Only three lifeboats from the stricken Wahine made it to shore in Wellington Harbour when the ferry foundered after striking Barrett Reef during the 1968 storm.
Scrap metal flying on to the shoreline. Bodies washing up onto the beach one by one.
As Lesley Little looked out into the distance, she watched in horror as the Wahine, her bow up and with 734 passengers on board, began to roll over and sink while people scrambled off in a last bid to save themselves and their loved ones.
Tuesday marks 50 years since the horrific Wahine disaster that claimed 51 lives - and Little remembers it as if it were yesterday.
"I was 20 years old. I had just got engaged to John and I remember the day clear as bells."
She was working at Wellington Airport as an "office girl" and when the weather turned bad, alarm bells spread and she was sent home to Miramar in a work bus.
"When I got home I remember standing there with my dad. Looking out at the Wahine crying as it slowly rolled over. I told dad I wanted to get out there. I was a good swimmer and I think he thought I meant swim out.
"He told me I'd just get in the way and we were best to stay put."
Her husband's boss, Stewart Young, was the one who sounded the alarm.
"In those days, communication was much slower, as you know. Due to the weather, phone lines were cut off.
"It was awful. Bodies were hitting the coastal rocks and dying on the rocks and bits of scrap metal were flying all over the place."
Mrs Little said one of her friends found a body all the way over in Petone when she was walking her dog - "that was number 51 I think".
And it wasn't just people on board who suffered.
"My pregnant friend lost her baby when her bathroom window smashed and she fell."
Every day Little, who lives in Whanganui with her husband, John, gets flash-backs.
"It was awful for everyone involved and I just feel so terrible for those families who lost loved ones."
"It was do or die"
In 2017 former seaman John Hair spoke to the Chronicle about the day.
He was a 24-year-old able seaman working aboard the cement carrier Golden Bay, berthed in Wellington, on the stormy morning when the Wahine ran aground on Barrett Reef.
The wind was so strong that the night watchman, a big man, descended the gangway at 6am and was blown away.
"The wind caught under his coat and it blew him down the wharf like he was a piece of rag."
Wellington's harbourmaster asked everyone in port to grab a vessel from the wharf and go to the rescue.
Mr Hair went to the early opening pub across the road from the Queen's Wharf gates and found his mates Dave Shaw and Jimmy King, both older and more experienced than him.
About 7.30 they jumped aboard a fishing trawler and headed into the harbour, leaving its agitated skipper behind to find another vessel.
"It was like something dying, a big thing, that just rolled over. Then the water got into her boilers and she gave a big puff of smoke and steam out her funnel."
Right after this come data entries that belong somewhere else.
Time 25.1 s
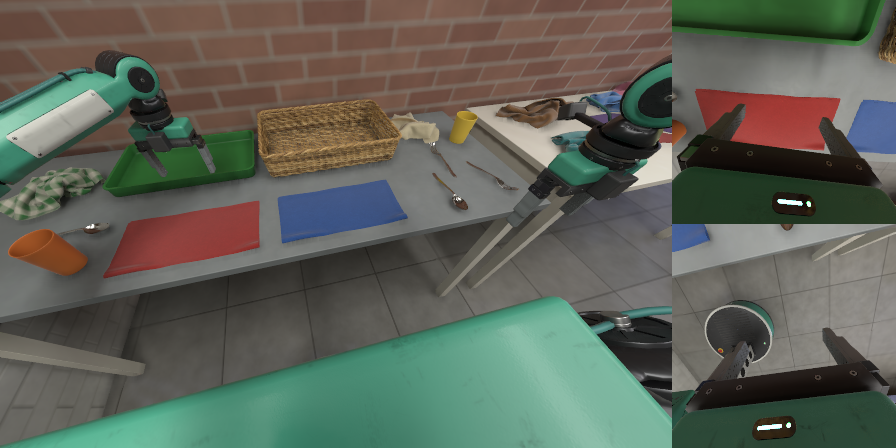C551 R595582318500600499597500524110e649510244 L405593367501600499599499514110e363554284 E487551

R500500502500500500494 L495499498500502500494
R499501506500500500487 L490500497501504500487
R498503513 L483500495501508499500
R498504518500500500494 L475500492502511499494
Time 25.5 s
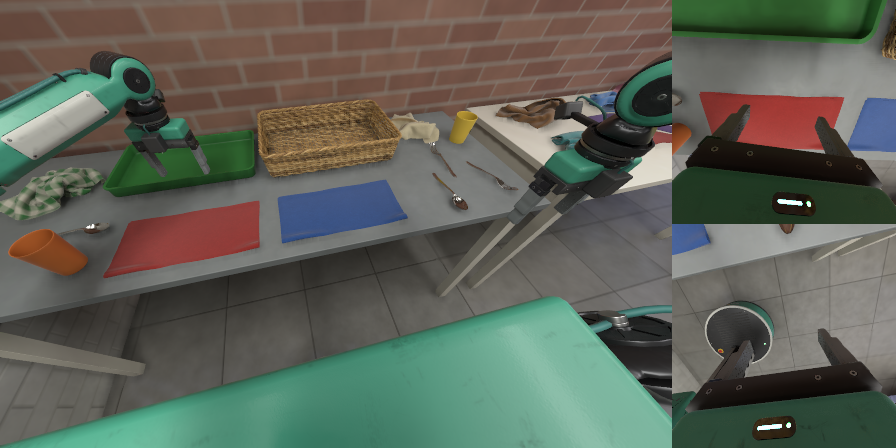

Only three of the ferry's lifeboats could be launched, because she was listing so much. The boats were built to hold 90, and they were crowded.
"The wind picked them up and just blew them across the harbour."
Mr Hair and his friends headed for the Eastbourne side to pick people out of the water. Their trawler had a ramp at the stern, for pulling nets in, which made it easier to get people on board.
One girl was pulled out of the water by her hair.
"I remember her going under and the ship rolling. Her hair was like seaweed in the water. As the boat rolled I grabbed a bundle of her hair and pulled her up."
The wind tore some people's clothes off. He saw a woman clutching the pearls around her neck and not wearing much else besides a lifejacket. The rescuers didn't spend time looking.
"It was do or die," Mr Hair said.
He saw a man who was holding on to his wife but let her go to grab a line. Waves swept the woman away.
There were young women in the water who insisted on letting others go first. They said they were members of Dunedin's polar bear swim club and used to cold water.
Mr Hair plucked a wallet out of the water. Coincidentally it belonged to a man he had worked for as a teenager. He was able to return it much later.
"I even thought myself we could have easily copped it. We were that close inshore sometimes, we could've gone on to the rocks too."
Mr Hair and his mates "got a few".
They wrapped the rescued in blankets and put them in the cabin, two to a bunk for warmth.
They kept in touch with other boats by radio and kept going until they couldn't see anyone else to save.
They were among many who went to help, and Mr Hair was surprised later to be given $12.70 in payment. "I couldn't believe it. We didn't do it for money," he said.
In a post the Chronicle Facebook page, other Whanganui residents shared their own memories.
Frances Puketapu said: "My nana was on that. Sadly she has passed."
Bev Harper said: "Remember that day. Got sent home from school! Blew our front fence down in Marton."
Angie Couchman said: "I was born in Wanganui Hospital that day, still have the newspaper clippings that mum and dad kept for me from the Wanganui Chronicle."